The equity method is a method of accounting whereby the investment is initially recorded at cost, identifying any goodwill/capital reserve arising at the time of acquisition. The carrying amount of the investment is adjusted thereafter for the post acquisition change in the investor’s share of net assets of the investee. The consolidated statement of profit and loss reflects the investor’s share of the results of operations of the investee.

From the definition, following broad conclusions can be drawn:

  • In CFS, investment is to be recorded at cost.
  • Any surplus or deficit in cost and net asset to be recorded as goodwill or capital reserve. Distributions received from an investee reduce the carrying amount of the investment.
  • Any subsequent change in share in net asset is adjusted in cost of investment and goodwill/capital reserve.
  • Consolidated Profit & Loss shows the investor’s share in the results of operations of the investee.

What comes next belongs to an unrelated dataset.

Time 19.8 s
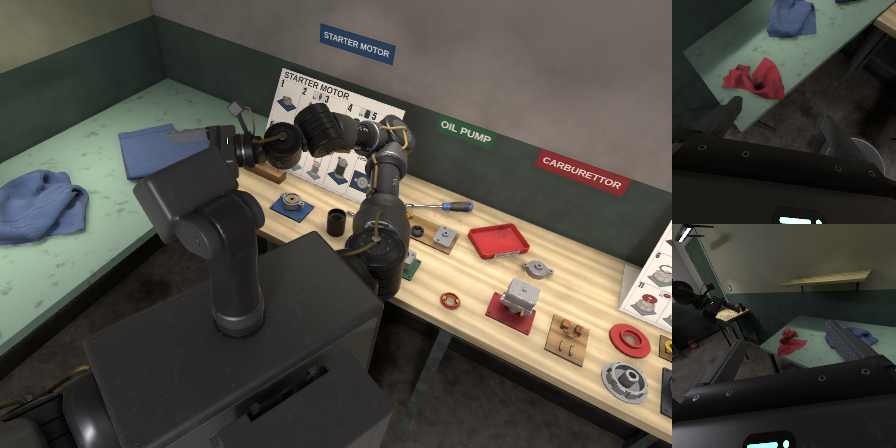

Circumstances under which Equity Method is followed

Equity method of accounting is to be followed by all the enterprises having significant influence on their associates except in the following cases:

  • Control is intended to be temporary because the investment is acquired and held exclusively with a view to its subsequent disposal in the near future.
  • The term ‘Near Future’ is expressed in ASI 8, explained above with AS 21.

Or it operates under severe long-term restrictions, which significantly impair its ability to transfer funds to the investor.

In both the above cases, investment of investor in the share of the investee is treated as investment according to AS 13.

An investor should discontinue the use of the equity method from the date that:

  • It ceases to have significant influence in an associate but retains, either in whole or in part, its investment.
  • The use of the equity method is no longer appropriate because the associate operates under severe long-term restrictions that significantly impair its ability to transfer funds to the investor.

From the date of discontinuing the use of the equity method, investments in such associates should be accounted for in accordance with AS 13, Accounting for Investments. For this purpose, the carrying amount of the investment at that date should be regarded as cost thereafter.

Application of the Equity Method

  • Many of the rules followed under equity method for an associate is similar to consolidated financial statement rules as in case of subsidiary i.e. AS 21.
  • Investment in an associate should be recorded as equity from the date when such relation comes in effect.
  • Investment in the associate is recorded at cost and any difference in the cost and investor’s share in equity on the date of acquisition is shown as goodwill or capital reserve.